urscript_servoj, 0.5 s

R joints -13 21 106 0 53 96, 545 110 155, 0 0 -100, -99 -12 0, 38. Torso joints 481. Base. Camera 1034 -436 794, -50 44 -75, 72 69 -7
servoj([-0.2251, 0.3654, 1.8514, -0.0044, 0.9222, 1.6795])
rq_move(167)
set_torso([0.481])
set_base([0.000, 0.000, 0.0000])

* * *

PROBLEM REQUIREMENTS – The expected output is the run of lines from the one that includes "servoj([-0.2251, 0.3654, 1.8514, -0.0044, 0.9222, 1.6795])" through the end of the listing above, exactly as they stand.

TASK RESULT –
servoj([-0.2251, 0.3654, 1.8514, -0.0044, 0.9222, 1.6795])
rq_move(167)
set_torso([0.481])
set_base([0.000, 0.000, 0.0000])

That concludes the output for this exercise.